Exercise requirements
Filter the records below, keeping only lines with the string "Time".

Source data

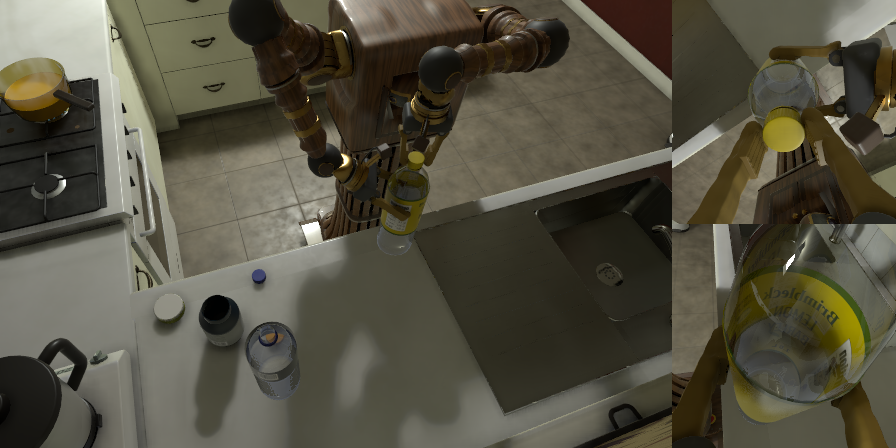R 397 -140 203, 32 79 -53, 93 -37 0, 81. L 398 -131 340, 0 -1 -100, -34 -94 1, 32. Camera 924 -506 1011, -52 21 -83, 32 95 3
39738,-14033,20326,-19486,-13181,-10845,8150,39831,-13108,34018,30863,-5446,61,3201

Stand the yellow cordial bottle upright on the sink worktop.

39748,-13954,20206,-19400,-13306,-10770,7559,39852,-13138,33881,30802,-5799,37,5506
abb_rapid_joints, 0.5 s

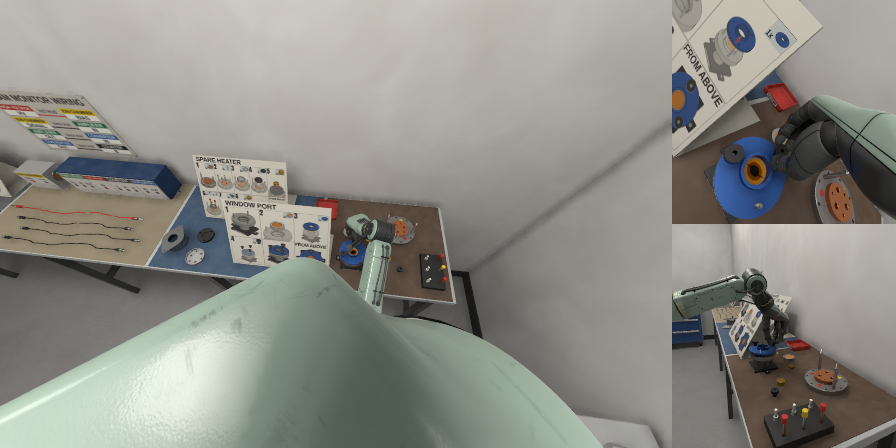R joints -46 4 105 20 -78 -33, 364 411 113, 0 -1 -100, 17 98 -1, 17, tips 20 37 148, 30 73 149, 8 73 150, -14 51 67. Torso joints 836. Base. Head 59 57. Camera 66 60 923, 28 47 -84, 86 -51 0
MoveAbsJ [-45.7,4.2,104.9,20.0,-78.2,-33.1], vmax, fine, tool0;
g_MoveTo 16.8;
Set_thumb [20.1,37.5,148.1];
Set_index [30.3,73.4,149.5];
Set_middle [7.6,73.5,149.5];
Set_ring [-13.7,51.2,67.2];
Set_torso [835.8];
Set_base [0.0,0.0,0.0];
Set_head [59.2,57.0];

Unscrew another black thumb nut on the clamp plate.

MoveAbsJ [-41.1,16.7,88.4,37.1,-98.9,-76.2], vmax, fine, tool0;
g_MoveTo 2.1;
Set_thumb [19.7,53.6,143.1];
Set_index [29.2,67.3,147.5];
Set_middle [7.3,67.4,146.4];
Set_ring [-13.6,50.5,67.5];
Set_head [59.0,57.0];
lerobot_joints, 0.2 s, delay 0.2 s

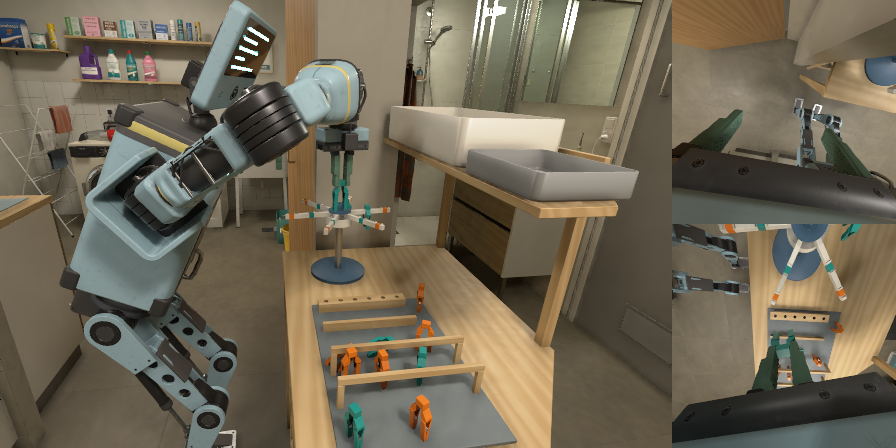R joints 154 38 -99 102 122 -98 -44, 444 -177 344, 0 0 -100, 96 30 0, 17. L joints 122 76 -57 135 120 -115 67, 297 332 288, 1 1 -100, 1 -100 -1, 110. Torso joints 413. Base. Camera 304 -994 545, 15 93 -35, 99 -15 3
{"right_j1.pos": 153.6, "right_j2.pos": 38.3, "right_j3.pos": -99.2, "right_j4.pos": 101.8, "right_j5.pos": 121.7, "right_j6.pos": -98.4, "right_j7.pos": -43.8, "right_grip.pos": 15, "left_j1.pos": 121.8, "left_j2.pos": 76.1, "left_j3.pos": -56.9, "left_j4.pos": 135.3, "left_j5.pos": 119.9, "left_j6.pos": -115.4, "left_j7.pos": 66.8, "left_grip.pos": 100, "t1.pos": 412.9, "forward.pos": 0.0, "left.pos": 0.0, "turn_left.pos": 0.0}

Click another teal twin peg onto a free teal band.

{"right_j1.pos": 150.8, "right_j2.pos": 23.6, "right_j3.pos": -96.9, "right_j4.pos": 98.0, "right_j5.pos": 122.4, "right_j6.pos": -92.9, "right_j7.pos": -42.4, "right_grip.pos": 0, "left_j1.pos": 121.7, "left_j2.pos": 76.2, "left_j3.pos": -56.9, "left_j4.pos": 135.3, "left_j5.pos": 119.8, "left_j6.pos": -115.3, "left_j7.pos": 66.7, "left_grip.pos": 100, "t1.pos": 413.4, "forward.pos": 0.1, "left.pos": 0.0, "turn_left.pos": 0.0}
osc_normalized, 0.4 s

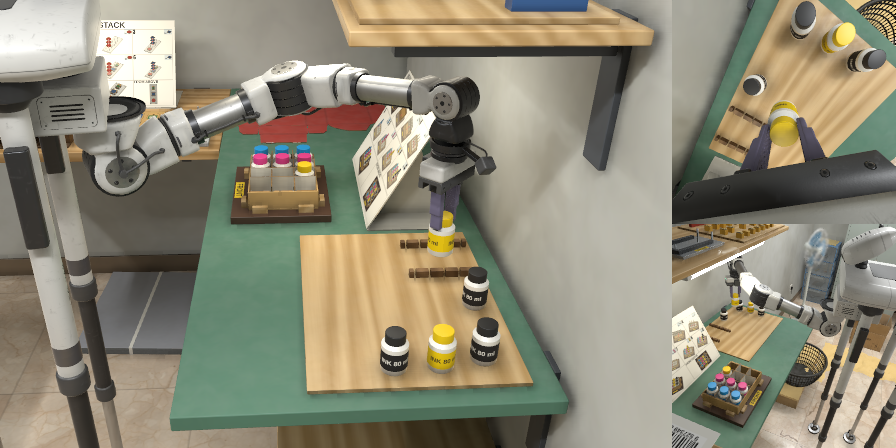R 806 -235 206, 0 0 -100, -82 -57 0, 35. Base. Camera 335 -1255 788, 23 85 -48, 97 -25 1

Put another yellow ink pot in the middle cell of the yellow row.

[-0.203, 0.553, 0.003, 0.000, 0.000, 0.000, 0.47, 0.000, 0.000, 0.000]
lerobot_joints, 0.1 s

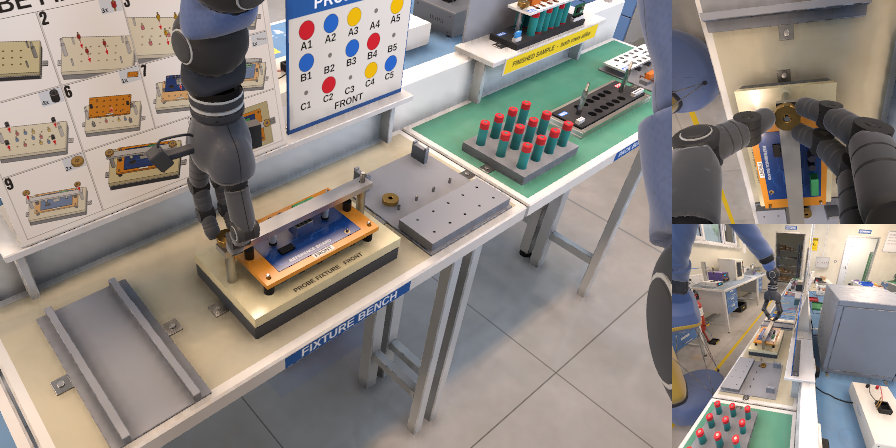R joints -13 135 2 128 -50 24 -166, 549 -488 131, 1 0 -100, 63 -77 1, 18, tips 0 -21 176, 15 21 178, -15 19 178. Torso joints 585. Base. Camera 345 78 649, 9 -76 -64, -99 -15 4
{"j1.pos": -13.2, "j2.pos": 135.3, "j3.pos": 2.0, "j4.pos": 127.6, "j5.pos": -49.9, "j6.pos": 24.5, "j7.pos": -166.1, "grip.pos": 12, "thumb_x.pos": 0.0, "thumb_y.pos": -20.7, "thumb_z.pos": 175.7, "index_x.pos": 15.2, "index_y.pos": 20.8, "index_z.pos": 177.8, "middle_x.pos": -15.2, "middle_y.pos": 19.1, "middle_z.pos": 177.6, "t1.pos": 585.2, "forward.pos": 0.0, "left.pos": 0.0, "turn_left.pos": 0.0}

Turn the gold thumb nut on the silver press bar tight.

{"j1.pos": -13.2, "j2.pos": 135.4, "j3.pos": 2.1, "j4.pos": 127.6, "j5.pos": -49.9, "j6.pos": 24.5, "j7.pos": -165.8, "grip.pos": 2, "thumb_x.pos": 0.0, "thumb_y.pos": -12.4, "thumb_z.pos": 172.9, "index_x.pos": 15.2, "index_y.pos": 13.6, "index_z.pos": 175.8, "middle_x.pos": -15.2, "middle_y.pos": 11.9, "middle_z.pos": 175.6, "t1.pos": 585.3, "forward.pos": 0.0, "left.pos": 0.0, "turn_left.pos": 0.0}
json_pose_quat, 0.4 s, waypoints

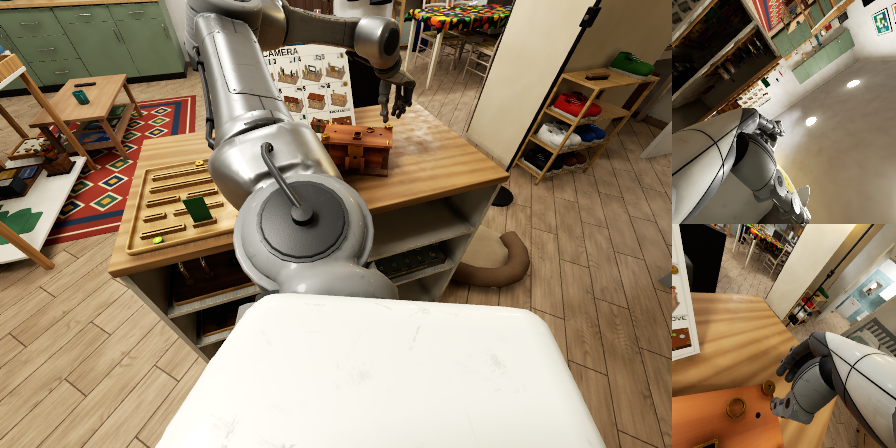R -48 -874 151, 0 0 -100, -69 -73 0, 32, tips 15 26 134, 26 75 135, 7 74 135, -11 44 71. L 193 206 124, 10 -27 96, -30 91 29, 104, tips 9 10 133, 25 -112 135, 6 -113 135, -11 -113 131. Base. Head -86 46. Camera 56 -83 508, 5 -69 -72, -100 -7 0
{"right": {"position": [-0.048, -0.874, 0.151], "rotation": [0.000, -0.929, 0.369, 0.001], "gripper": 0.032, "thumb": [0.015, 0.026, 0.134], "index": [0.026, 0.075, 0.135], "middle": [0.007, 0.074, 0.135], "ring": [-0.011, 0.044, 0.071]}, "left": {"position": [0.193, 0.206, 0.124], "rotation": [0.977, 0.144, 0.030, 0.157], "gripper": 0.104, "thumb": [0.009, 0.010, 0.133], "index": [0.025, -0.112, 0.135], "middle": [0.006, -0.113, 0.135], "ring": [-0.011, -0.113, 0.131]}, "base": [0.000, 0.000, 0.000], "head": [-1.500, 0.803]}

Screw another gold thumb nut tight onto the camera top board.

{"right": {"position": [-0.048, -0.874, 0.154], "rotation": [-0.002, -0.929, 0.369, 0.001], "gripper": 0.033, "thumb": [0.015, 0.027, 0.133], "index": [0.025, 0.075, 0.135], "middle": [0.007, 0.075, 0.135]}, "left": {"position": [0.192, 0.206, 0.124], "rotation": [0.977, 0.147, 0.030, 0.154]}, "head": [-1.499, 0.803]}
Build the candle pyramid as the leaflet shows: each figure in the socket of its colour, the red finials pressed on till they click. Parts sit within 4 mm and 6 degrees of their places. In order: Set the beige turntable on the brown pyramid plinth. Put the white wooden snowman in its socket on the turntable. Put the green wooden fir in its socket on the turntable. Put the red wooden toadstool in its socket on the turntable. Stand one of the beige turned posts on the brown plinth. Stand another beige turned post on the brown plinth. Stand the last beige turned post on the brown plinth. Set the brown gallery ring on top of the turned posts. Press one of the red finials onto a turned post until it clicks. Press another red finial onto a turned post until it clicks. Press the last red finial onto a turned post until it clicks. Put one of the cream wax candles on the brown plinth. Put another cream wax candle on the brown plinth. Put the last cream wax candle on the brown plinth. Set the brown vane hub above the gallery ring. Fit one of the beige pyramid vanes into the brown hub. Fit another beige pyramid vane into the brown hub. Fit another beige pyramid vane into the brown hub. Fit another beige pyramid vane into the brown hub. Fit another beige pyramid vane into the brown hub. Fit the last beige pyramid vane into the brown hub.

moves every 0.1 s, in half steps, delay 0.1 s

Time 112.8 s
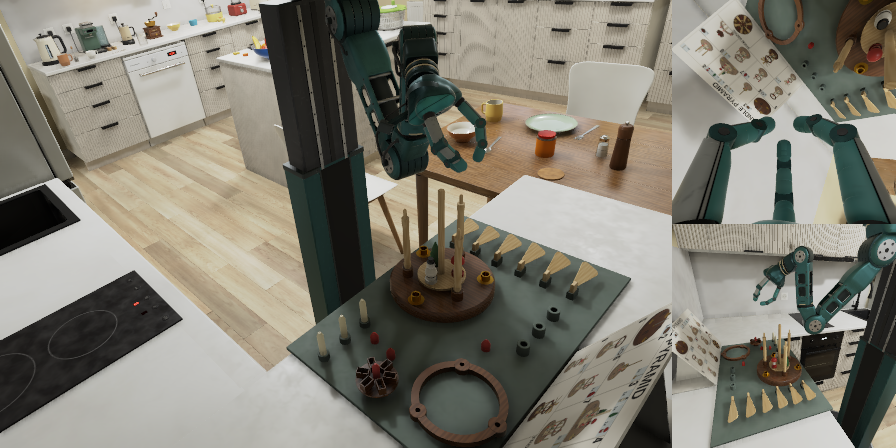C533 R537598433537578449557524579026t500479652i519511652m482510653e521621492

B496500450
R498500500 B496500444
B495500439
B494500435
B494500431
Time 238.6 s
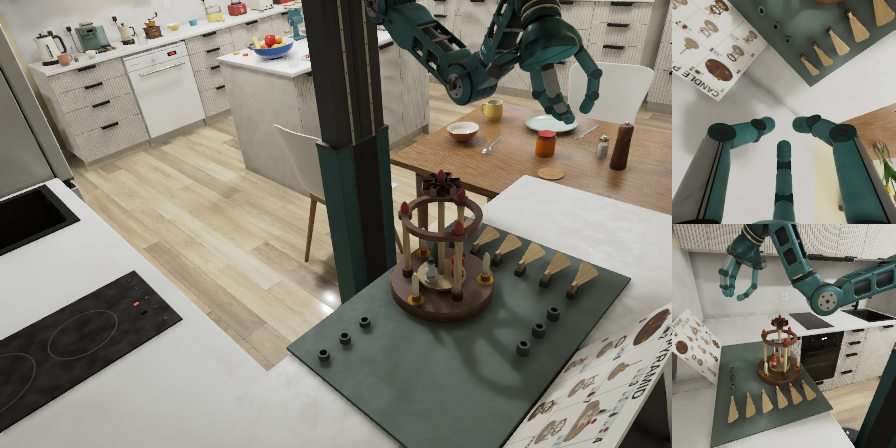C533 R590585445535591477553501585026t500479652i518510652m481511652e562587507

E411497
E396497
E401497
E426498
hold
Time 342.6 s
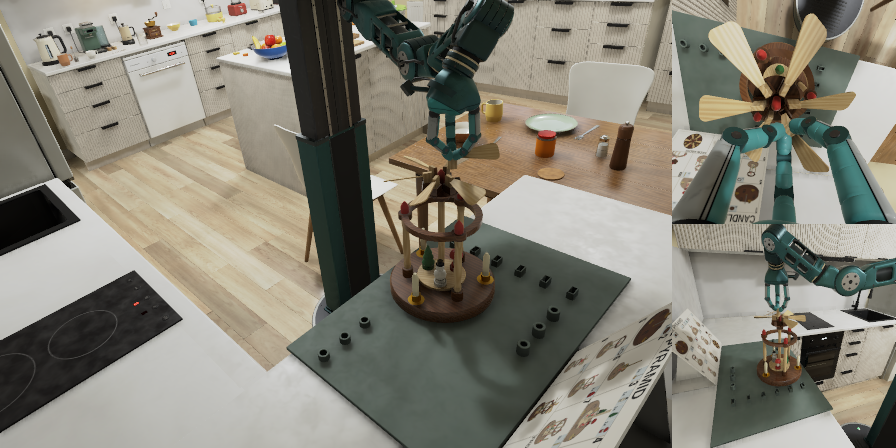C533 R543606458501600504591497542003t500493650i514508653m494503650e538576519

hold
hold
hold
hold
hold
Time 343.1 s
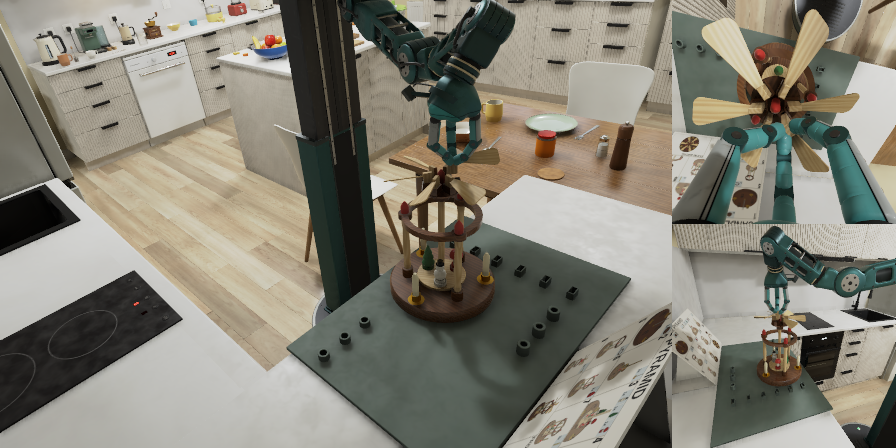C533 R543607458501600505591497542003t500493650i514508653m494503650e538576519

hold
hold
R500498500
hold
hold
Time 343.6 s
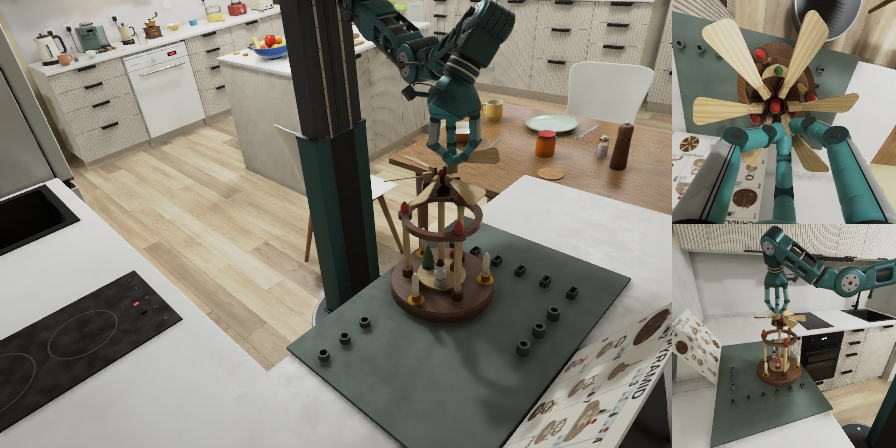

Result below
Time 112.8 s
Time 238.6 s
Time 342.6 s
Time 343.1 s
Time 343.6 s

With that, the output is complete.